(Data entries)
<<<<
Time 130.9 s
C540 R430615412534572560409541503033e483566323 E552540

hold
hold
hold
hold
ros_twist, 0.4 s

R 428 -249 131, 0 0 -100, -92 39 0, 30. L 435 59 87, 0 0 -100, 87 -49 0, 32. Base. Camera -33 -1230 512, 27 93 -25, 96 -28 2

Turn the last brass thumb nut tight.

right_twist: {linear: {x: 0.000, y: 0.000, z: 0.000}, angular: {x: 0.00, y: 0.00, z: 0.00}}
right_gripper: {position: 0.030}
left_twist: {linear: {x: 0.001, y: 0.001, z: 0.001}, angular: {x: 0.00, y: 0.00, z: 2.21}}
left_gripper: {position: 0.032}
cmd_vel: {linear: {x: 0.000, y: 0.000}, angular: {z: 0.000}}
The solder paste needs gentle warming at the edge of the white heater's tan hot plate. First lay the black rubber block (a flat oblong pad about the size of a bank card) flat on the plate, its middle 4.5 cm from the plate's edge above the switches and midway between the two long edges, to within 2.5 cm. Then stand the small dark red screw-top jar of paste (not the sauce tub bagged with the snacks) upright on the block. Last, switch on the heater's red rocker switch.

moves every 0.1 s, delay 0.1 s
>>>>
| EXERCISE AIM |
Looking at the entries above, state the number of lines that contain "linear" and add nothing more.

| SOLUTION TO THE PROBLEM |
3